We’re working on a project with ~2.2 million 454 reads from two cDNA libraries and my job is to find and classify the insertion/deletion variants (indels). As you might guess, since these are reads of transcribed sequence, there’s a lot of noise due to mRNA processing. Spliced-out introns look like deletions. Partially-processed transcripts might look like they contain insertions. So, once I made indel predictions based on aligning 454 data to the hg36 reference sequence, the next priority was to remove the noise.

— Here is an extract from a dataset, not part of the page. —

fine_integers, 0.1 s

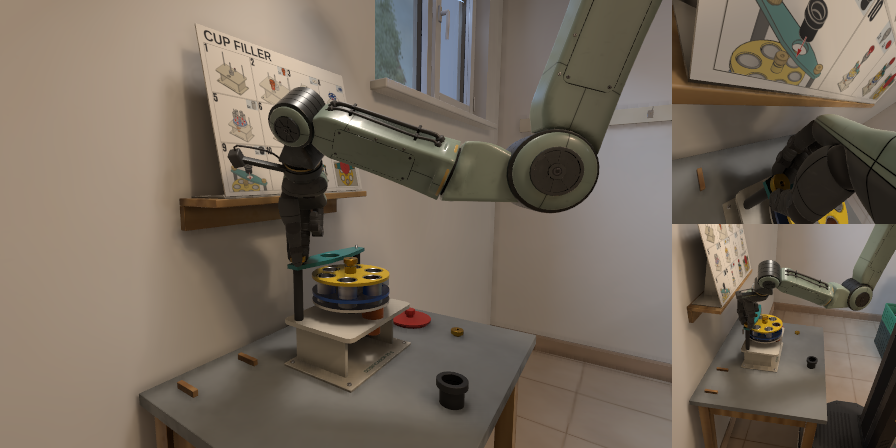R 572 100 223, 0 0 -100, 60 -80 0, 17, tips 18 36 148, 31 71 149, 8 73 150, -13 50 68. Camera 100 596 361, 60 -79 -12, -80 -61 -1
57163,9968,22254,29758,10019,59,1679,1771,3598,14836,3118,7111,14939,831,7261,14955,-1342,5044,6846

Fortunately, two colleagues in my group, Ken Chen (the developer of PolyScan) and Brian Dunford-Shore (our resident physicist) have built a “transcriptome” based on all of the known transcripts in CCDS, Ensembl, and Vega databases. One of the files generated with the transcriptome is the refseq “footprint” which contains all of the UTRs and exons of all transcripts. It seems to me this file offers the most comprehensive source for annotating the indels from cDNA data.
So, I wrote a script, annotate_with_footprint.pl, which cross-references a set of indels with the footprint file. Insertions are classified as either within-CDS-exon, within-UTR-exon, or noncoding. Deletions are a bit more complicated – they could be within-CDS-exon, within-UTR-exon, or noncoding. They could also span multiple CDS or UTR exons, span intron-exon-junctions, etc.

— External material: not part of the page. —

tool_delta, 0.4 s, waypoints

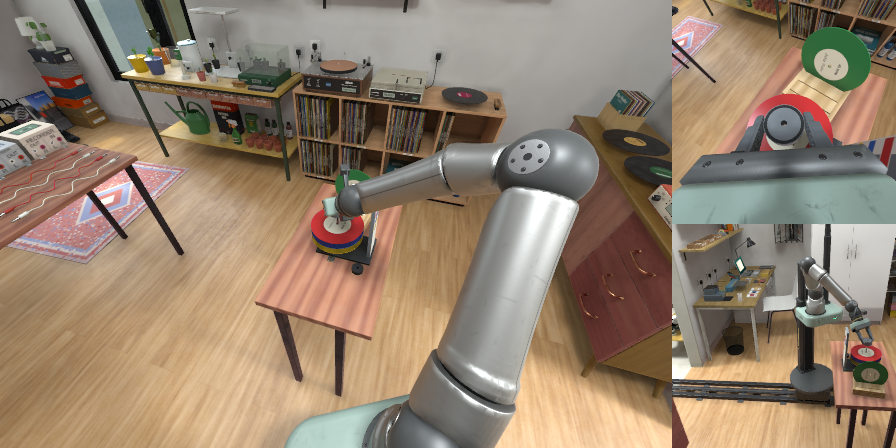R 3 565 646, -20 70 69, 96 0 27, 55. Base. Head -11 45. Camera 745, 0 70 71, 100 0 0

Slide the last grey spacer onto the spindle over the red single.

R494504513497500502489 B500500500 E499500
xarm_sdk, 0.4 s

As it turned out, only about 12% of the insertions and 1% of the deletions were in exons; The vast majority were in UTR/intron regions or intron-exon splice artifacts. Another 4% of the deletions appeared to span one or more CDS exons, but many of these may be exon-skipping events, not true deletions.
Even with strong 454 cDNA support, I won’t be confident that these are real coding mutations until we validate them in genomic DNA.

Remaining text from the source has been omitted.